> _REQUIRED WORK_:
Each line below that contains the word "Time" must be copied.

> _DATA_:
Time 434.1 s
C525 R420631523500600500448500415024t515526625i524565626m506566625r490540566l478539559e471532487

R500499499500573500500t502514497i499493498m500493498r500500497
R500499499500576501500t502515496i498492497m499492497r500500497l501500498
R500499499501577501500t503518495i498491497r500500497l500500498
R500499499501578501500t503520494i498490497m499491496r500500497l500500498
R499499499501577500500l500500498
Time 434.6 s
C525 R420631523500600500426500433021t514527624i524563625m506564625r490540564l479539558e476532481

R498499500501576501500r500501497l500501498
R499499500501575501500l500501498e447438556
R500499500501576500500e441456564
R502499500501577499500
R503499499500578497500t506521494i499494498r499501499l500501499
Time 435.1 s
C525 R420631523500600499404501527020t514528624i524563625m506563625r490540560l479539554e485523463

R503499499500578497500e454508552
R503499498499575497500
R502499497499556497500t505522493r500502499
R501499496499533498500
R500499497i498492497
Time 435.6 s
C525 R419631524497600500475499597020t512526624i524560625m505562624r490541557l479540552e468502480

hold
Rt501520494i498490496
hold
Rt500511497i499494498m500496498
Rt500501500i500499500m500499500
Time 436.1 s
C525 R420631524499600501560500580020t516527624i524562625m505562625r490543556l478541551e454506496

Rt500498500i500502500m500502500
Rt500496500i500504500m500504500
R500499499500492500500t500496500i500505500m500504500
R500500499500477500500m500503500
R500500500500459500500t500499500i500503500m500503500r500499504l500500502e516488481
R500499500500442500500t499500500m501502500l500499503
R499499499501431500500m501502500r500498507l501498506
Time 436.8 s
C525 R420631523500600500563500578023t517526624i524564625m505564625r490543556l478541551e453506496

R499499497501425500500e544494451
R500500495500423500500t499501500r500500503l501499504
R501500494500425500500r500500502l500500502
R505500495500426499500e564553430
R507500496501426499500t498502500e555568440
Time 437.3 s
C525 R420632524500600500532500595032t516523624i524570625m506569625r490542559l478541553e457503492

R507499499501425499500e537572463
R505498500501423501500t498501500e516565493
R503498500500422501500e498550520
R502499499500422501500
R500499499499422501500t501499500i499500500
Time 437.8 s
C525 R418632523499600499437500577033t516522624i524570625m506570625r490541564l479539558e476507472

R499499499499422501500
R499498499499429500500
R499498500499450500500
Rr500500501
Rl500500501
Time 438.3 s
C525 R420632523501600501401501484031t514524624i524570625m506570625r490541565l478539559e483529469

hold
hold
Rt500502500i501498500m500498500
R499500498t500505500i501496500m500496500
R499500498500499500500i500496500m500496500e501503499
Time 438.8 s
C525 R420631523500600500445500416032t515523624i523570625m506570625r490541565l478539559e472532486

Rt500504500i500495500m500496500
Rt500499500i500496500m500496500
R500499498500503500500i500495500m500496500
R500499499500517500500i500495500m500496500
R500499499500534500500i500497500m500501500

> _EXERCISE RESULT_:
Time 434.1 s
Time 434.6 s
Time 435.1 s
Time 435.6 s
Time 436.1 s
Time 436.8 s
Time 437.3 s
Time 437.8 s
Time 438.3 s
Time 438.8 s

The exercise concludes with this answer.